Sánchez-González María Carmen, De-Hita-Cantalejo Concepción, Martínez-Lara Concepción, Sánchez-González José-María
Vision Sciences Research Group (CIVIUS), Department of Physics of Condensed Matter, Optics Area, Pharmacy School, University of Seville, Seville, Spain.
Department of Nursing, University Hospital Virgen Macarena, Universidad de Sevilla, Seville, Spain.
Front Med (Lausanne). 2022 Jul 22;9:959165. doi: 10.3389/fmed.2022.959165. eCollection 2022.
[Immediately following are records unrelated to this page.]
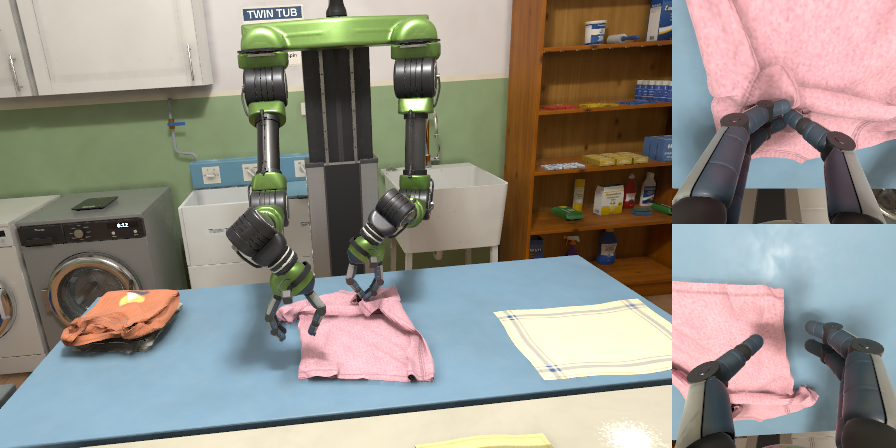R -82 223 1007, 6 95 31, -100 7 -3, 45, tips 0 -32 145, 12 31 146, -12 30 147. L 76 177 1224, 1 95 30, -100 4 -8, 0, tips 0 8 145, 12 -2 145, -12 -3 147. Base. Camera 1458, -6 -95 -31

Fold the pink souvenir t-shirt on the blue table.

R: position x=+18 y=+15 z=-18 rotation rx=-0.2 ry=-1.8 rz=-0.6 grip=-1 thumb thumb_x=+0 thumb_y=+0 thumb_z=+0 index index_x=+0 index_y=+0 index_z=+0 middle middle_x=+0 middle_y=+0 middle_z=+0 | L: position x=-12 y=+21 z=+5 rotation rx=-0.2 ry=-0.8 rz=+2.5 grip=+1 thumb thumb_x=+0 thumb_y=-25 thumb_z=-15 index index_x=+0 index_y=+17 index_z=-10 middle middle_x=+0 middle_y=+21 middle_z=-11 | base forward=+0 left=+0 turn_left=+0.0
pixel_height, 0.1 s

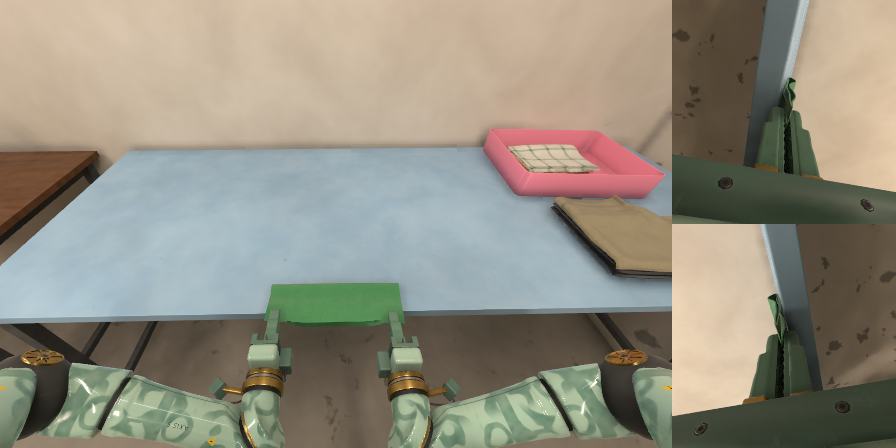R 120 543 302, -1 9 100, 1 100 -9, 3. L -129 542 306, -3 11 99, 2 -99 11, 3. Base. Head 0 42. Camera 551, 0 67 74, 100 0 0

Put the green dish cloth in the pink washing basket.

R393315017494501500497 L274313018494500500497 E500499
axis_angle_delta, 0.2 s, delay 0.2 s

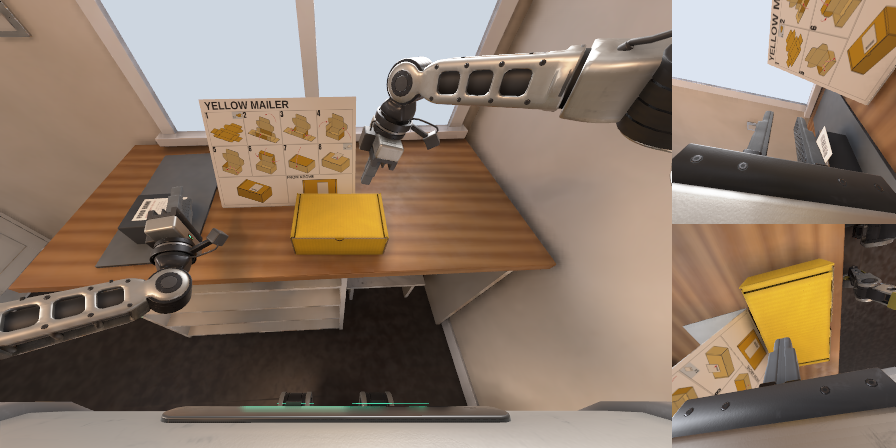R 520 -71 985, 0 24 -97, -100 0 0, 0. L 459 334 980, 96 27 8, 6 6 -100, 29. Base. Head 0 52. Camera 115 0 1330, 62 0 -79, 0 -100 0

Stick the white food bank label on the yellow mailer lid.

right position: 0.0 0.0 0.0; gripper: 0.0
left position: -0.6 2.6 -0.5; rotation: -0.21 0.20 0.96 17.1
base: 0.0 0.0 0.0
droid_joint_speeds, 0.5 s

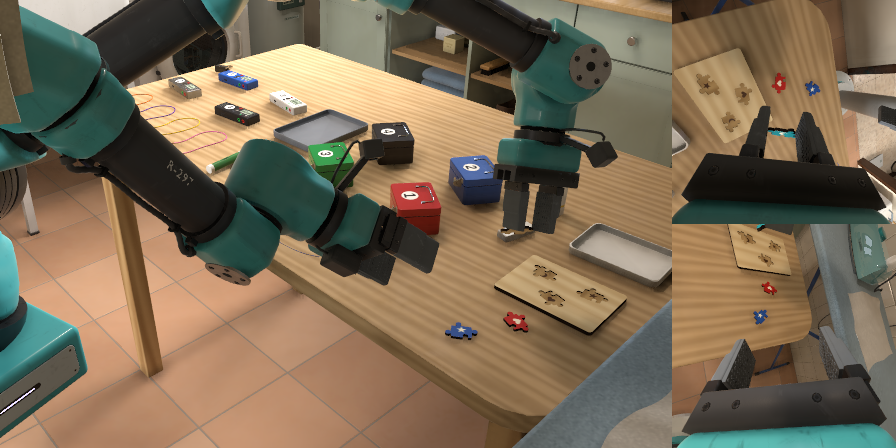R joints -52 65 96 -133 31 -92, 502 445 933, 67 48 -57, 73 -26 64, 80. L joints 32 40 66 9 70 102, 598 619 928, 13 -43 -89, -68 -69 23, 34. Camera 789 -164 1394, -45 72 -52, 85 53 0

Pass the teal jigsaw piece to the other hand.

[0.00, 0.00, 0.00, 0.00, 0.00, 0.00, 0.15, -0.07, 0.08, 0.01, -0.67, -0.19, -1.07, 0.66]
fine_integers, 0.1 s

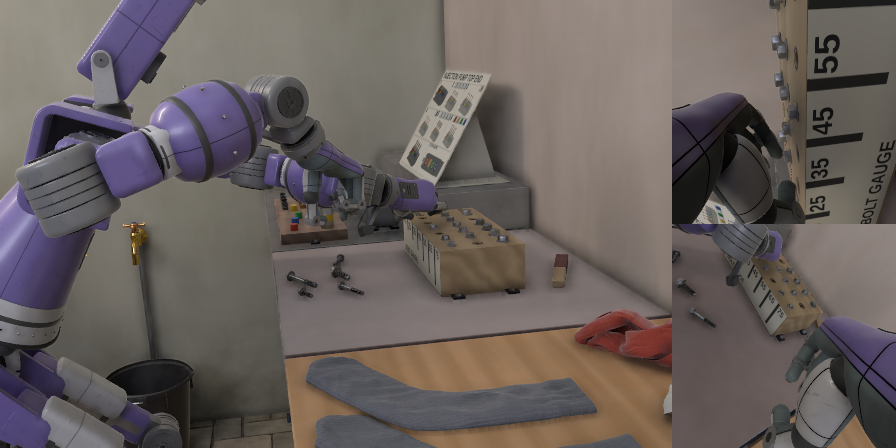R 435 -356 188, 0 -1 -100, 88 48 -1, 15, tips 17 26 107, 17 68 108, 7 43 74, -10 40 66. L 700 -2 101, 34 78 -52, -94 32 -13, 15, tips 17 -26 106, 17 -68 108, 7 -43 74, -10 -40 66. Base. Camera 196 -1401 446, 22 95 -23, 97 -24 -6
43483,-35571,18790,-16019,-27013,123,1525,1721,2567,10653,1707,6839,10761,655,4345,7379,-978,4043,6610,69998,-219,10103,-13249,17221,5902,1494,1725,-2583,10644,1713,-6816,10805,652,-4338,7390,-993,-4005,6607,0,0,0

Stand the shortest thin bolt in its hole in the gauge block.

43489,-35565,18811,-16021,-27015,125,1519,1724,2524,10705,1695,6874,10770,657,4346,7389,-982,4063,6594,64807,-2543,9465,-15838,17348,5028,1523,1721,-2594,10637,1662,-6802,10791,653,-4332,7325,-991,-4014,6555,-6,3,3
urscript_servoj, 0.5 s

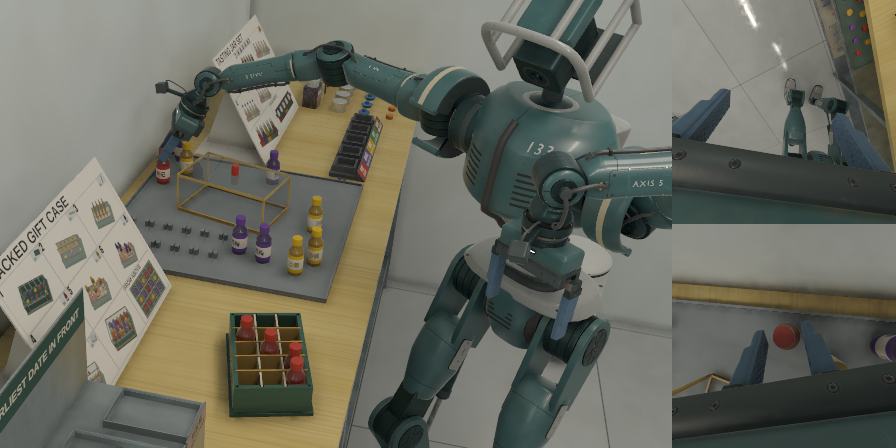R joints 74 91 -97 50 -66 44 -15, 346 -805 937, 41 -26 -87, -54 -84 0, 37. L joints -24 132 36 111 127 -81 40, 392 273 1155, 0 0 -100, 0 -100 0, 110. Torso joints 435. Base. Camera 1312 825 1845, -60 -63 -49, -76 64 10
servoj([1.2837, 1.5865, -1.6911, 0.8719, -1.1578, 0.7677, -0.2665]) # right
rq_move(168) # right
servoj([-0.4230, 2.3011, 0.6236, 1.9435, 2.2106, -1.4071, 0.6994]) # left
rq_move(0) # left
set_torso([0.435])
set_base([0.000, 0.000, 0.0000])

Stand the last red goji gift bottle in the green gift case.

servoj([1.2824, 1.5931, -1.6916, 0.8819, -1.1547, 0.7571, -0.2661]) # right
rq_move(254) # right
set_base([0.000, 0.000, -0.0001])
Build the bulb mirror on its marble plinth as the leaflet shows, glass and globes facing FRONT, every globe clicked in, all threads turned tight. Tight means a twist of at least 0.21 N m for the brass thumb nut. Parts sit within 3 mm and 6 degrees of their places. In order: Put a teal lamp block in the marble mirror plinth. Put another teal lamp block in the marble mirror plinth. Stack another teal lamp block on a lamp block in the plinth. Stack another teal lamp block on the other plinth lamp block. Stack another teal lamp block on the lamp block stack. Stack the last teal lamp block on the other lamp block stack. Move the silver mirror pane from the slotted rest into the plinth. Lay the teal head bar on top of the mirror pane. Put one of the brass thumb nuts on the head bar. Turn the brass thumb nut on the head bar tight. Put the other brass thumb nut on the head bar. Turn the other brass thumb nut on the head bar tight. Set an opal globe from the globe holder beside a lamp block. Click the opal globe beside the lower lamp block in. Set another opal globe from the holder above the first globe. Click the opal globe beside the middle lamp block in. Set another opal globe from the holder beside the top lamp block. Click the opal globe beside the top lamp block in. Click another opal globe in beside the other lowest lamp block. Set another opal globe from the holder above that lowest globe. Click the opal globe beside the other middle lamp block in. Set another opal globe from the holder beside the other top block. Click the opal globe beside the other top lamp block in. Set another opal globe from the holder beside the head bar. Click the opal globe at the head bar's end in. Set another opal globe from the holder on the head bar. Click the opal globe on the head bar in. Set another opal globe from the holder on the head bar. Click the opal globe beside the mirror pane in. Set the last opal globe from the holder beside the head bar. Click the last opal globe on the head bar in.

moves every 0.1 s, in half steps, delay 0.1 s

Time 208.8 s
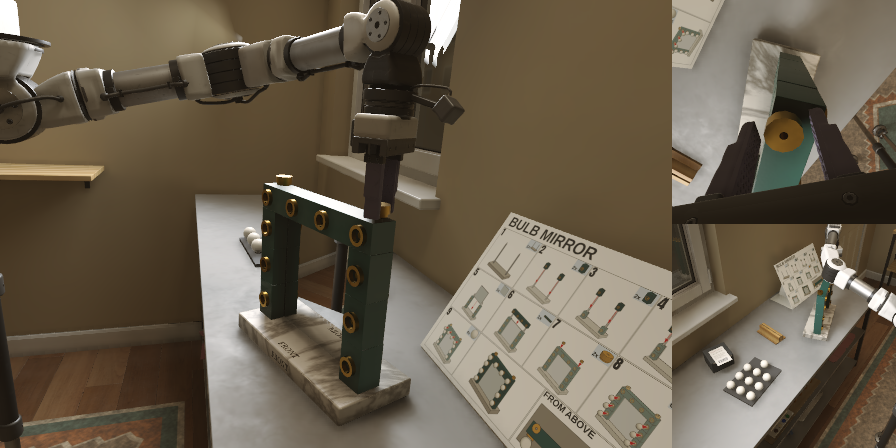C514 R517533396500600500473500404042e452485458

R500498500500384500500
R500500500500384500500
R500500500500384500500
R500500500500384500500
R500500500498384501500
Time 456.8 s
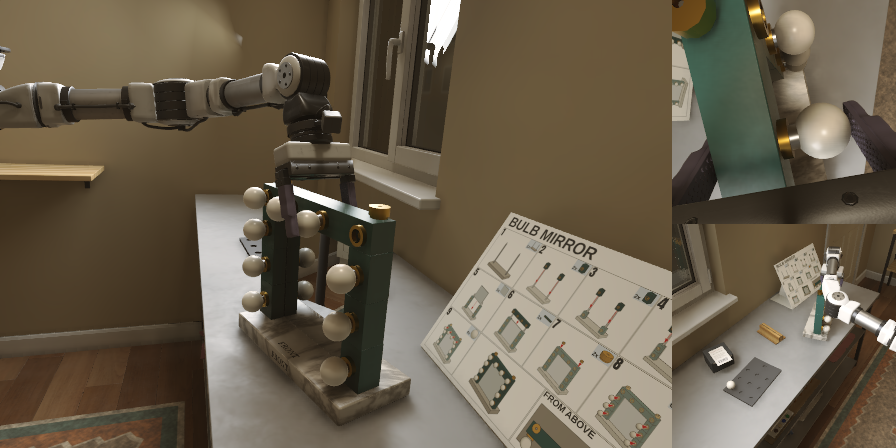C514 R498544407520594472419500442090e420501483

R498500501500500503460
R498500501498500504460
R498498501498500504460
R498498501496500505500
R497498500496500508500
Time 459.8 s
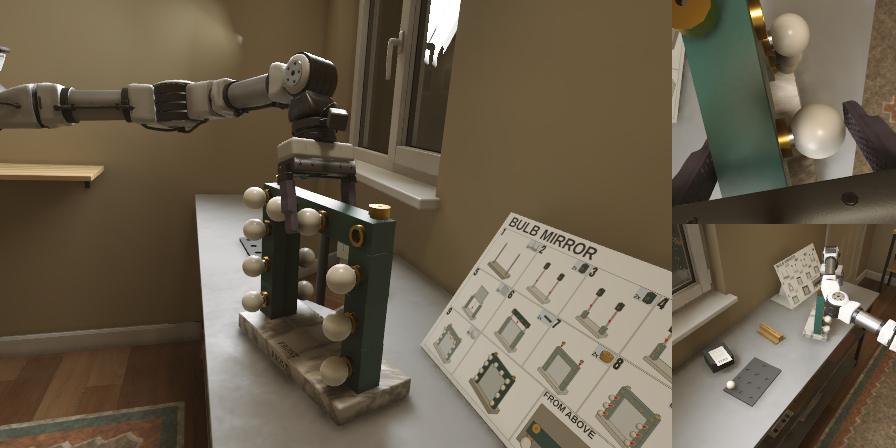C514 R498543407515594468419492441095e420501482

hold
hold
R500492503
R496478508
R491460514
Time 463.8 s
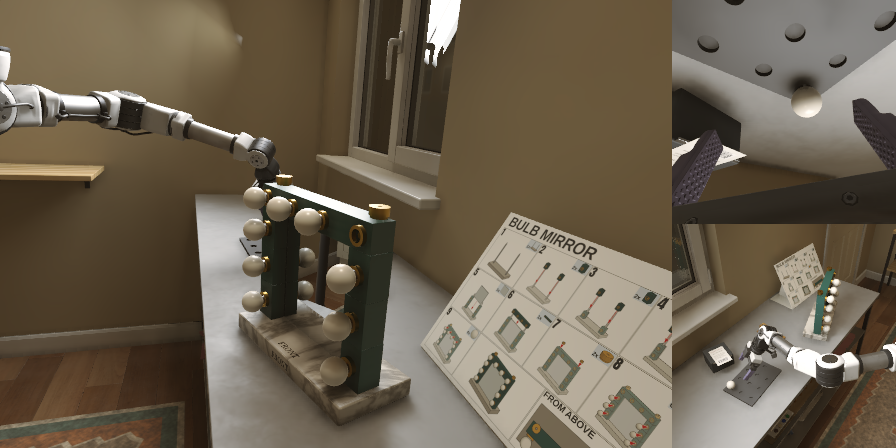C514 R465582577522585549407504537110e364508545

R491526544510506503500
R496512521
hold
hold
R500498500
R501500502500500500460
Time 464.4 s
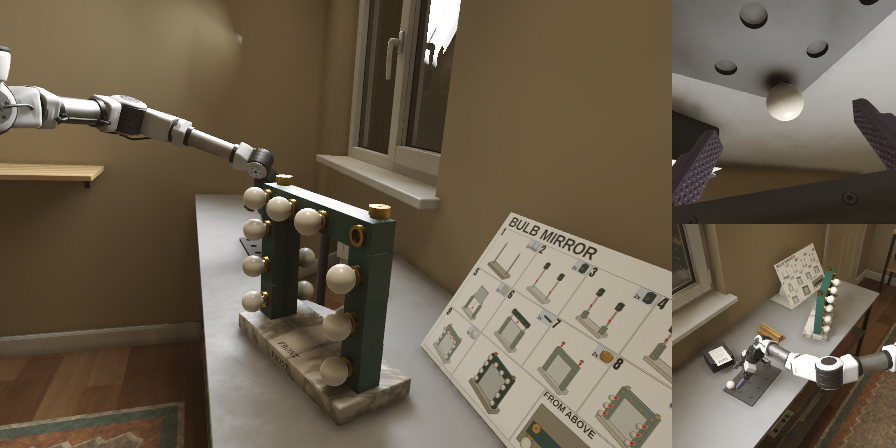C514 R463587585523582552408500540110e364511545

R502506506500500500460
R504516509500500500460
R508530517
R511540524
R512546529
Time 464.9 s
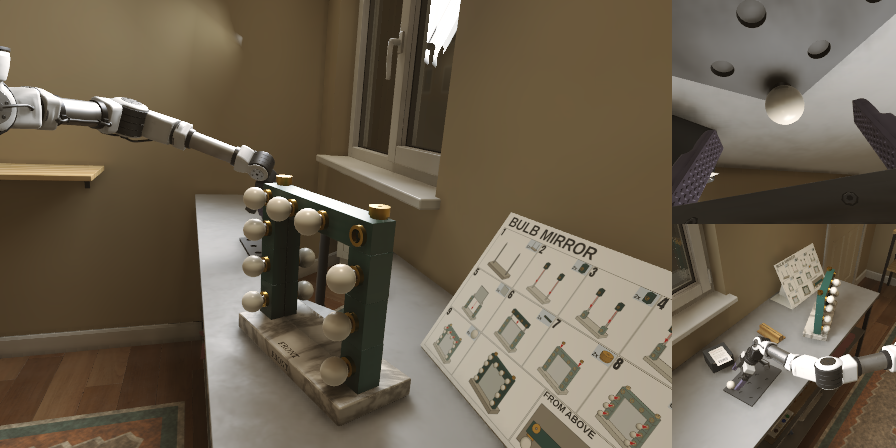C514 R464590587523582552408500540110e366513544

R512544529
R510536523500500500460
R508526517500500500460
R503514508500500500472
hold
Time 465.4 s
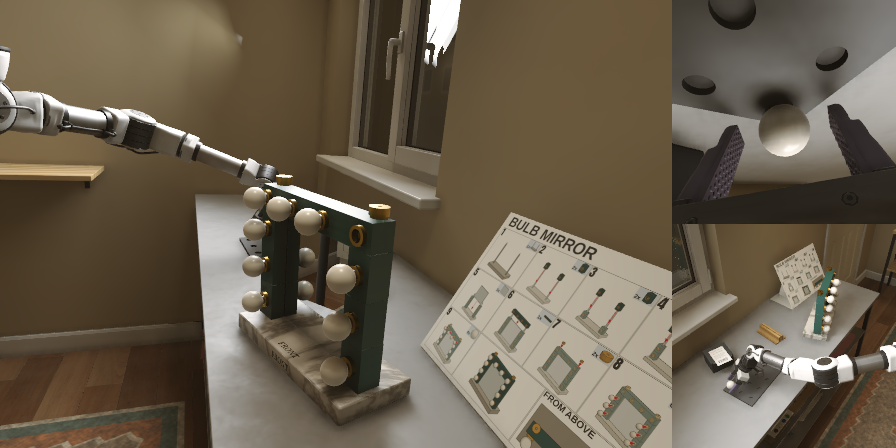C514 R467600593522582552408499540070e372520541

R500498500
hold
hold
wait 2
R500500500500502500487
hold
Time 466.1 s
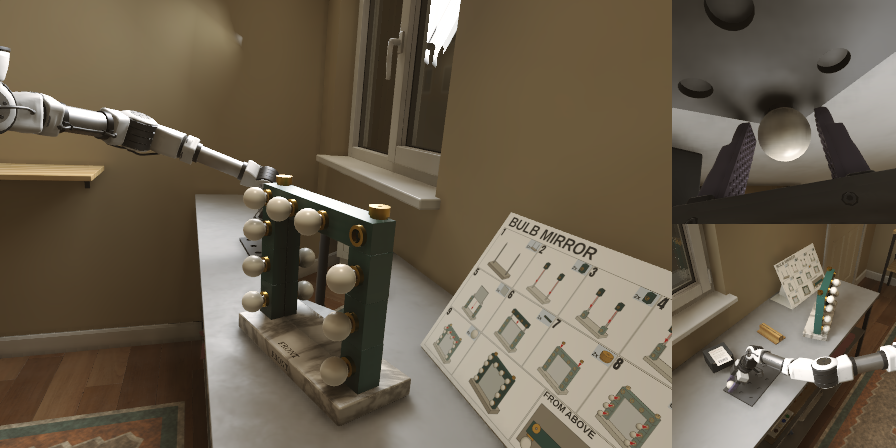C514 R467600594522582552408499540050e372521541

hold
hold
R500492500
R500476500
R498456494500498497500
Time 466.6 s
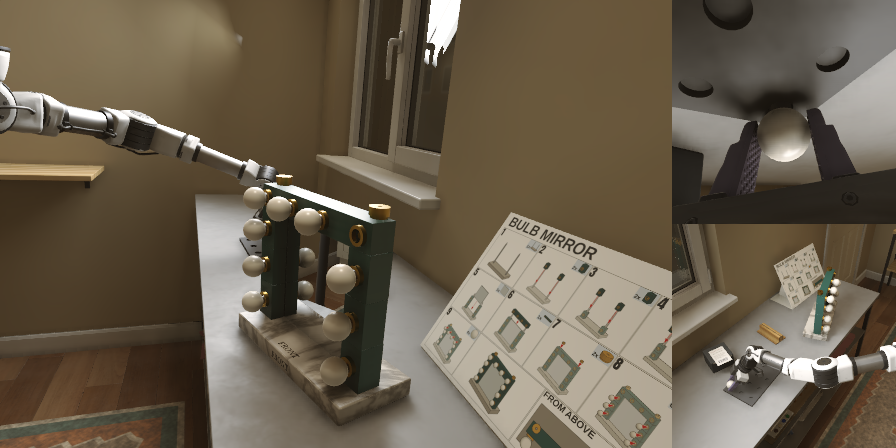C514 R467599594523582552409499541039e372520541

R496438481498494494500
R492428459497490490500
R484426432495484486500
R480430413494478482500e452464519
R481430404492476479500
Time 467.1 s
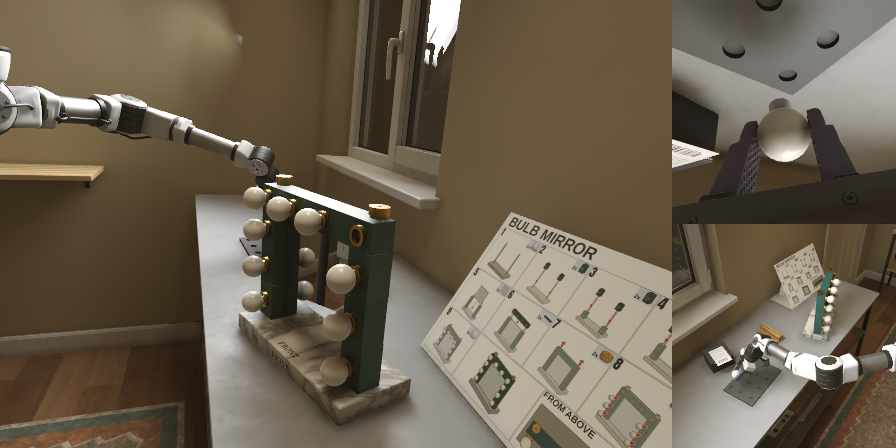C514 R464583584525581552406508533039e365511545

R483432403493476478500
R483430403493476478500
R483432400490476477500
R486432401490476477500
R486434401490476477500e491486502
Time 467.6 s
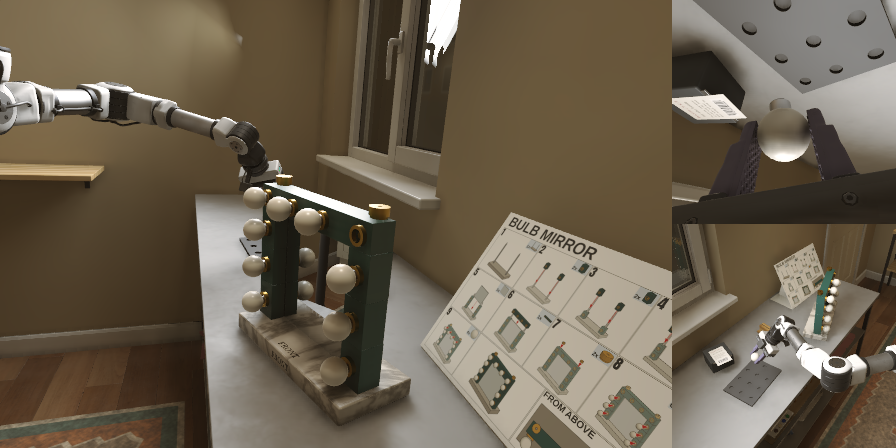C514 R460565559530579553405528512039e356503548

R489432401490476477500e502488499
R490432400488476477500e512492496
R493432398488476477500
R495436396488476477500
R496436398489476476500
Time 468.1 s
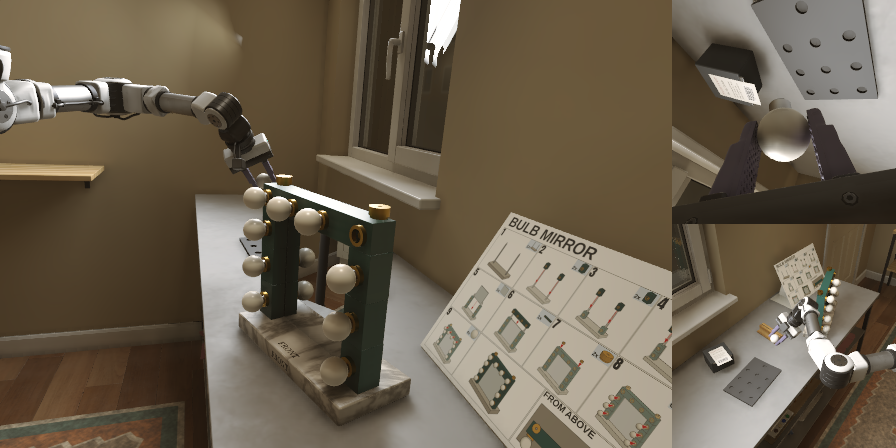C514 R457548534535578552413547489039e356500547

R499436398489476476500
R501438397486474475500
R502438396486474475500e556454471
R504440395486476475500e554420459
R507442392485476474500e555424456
The purpose was to assess the efficacy of 0.4% hyaluronic acid and 0.2% galacto-xyloglucan on the subjective symptoms of dry eye disease and invasive and non-invasive tear film signs in oral isotretinoin for acne vulgaris treatment. A prospective, longitudinal, single-blind, clinical study was performed in oral isotretinoin for the acne vulgaris consumer population. Subjective dry eye disease questionnaires and invasive and non-invasive tear film assessments were reported prior to and after 6 weeks of hyaluronic acid with galacto-xyloglucan (HA-GX) treatment vs. hyaluronic acid alone (HA). Participants in the HA-GX group reported a higher decrease in the ocular surface disease index (17.01 ± 11.36 score points) compared to the variation in participants in the HA group (11.61 ± 11.18 score points). Standard patient evaluation of eye dryness also decreased more in participants in the HA-GX group (4.06 ± 5.50 score points) than in participants who received HA alone (0.70 ± 3.16). Regarding non-invasive break-up time (NIBUT), participants in the HA-GX group first NIBUT achieved an increase of 1.75 ± 1.16 s while participants in the HA-alone group demonstrated an increase of only 0.54 ± 1.01 s. The HA-GX group mean NIBUT increased by of 3.72 ± 5.69 s; however, the value for the HA-alone group was 2.19 ± 5.26 s. Hyaluronic acid in combination with galacto-xyloglucan significantly decreased limbal and bulbar conjunctival redness classification and SPEED test outcomes. The inclusion of galacto-xyloglucan also increased BUT and mean NIBUT values compared to those obtained with hyaluronic acid alone.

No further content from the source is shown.